Table 5 shows that only the backness score of the second syllable leads to a significant difference (p <.001) in suffix choice. Back vowels lead to a preference for the suffix -ais, while front vowels lead to a preference for -ois. No effect of the backness of the vowel in the first syllable was documented (p = .330), and the interaction between the backness of the two vowels was not significant either (p = .626).

These results undermine the hypothesis that the overall backness score of a word has an effect on the choice of suffix. If it did, then it would predict a statistical interaction with strongest effects on choices for the lowest (FF) and the highest (BB) backness scores and more moderate effects for the medium scores (FB, BF). However, this prediction was not confirmed. Our results suggest instead a local effect of the backness of the vowel adjacent to the suffix.

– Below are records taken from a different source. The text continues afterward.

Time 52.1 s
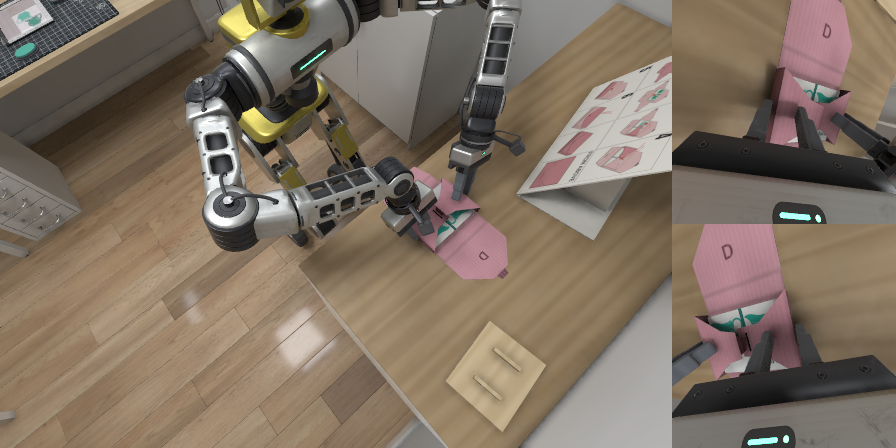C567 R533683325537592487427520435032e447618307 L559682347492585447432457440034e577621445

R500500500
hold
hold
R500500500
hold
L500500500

Odds Ratios Confidence Interval p
(Intercept) 0.94 0.74 – 1.20 0.627
backness vowel 1 1.18 0.85 – 1.64 0.330
backness vowel 2 0.17 0.12 – 0.24 <0.001
interaction 1.18 0.61 – 2.29 0.626

Table 5. Odds Ratios, 95% Confidence Intervals and p-values for suffix choices between -ois and -ais depending on the backness scores of the first and second syllable

5. Discussion

In the previous section, we identified tendencies in the way the phonological shape of a base toponym influences the choice of an affix to form a toponym. The overall results are in broad agreement with those of Thuilier et al. (2023) and prior literature, in confirming that such an influence seems to exist: both experiments documented relevant effects of the broad category of the final segment of the base (here consonant vs. nasal vowels), and more detailed effects of the point and mode of articulation of consonants, and the backness of nasal vowels. In this, our study usefully complements the state of the art: while prior literature has merely established that statistical imbalances exist in the established lexicon, we provide evidence that speakers have preferential judgements that are then likely to influence adoption of a new demonym.

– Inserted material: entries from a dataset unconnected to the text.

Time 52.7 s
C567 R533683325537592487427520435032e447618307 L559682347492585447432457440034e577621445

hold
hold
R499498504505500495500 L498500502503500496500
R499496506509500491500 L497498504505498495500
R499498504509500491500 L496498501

Our results are also in line with Roché and Plénat’s (2016) hypothesis that dissimilative constraints are one of the factors influencing the choice of an affix in the formation of toponyms. This is very clear in Experiment 2: suffixes containing a nasal vowel were found to be strongly dispreferred after a nasal-ending base; and a back vowel at the end of the base favors the use of a suffix with a front vowel, and vice versa. The results of Experiment 1, however, lead us to conclude that dissimilative tendencies either need to be refined or can sometimes be dampened by other factors. This is particularly clear for bases ending in the nasal consonant /m/: we would again expect the presence of a nasal in the base to disfavor the use of -ien and -éen, but no strong difference with other categories of final consonants was found.

The detailed comparison of our results with those of Thuilier et al. is a mixed bag. Sometimes the conclusions converge. For instance, in Experiment 1, the two studies agree that -ais and -éen are the dispreferred choices after consonants; while in Experiment 2, they agree that backness of final vowels influences the choice of suffixes. Sometimes they diverge. For instance, in Experiment 1, we found -ien to be the preferred choice after plosives, where Thuilier et al. found it to be -ois; and in Experiment 2, we found -ois and -ais to be equally likely after a nasal vowel, where Thuilier et al. found -ais to be preferred.

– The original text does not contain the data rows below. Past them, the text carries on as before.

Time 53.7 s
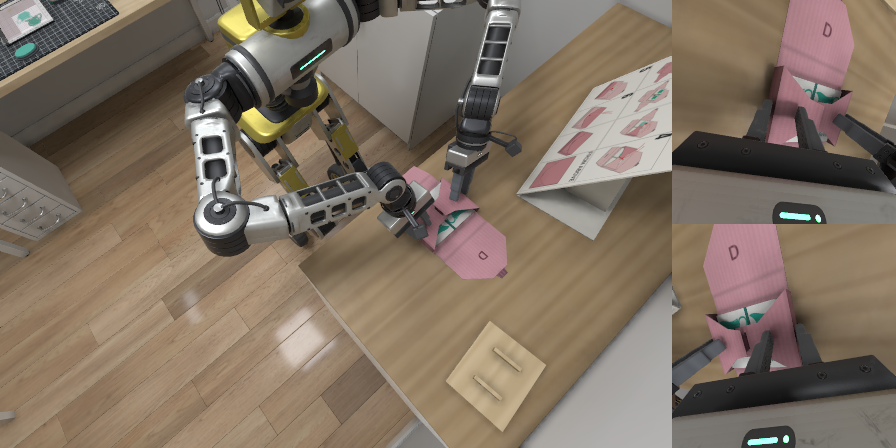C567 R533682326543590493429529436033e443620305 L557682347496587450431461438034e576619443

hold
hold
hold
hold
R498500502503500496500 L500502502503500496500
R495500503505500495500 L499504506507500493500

There are a variety of possible explanations for these discrepancies, which probably all play some role.

A most obvious one is the fact that the two studies examine samples with markedly different characteristics. First, our datasets do not document derivatives from toponyms of fewer or more than 2 syllables, or ending in an oral vowel. Second, in our study, each category of segments is reduced to a single representative (e.g., /p/ for all plosives, which also include /b/, /t/, /d/, /k/ and /g/), possibly leading to other properties of that segment having an influence on results that are averaged out in Thuilier et al.’s study. Finally, the statistical distribution of the various categories is very different in the two studies; for instance, in Thuilier et al.’s study, 46% of consonant-final words end in an approximant, but only 9% belong to the category ‘other fricative’, whereas each category makes up exactly 20% of the data in our Experiment 1.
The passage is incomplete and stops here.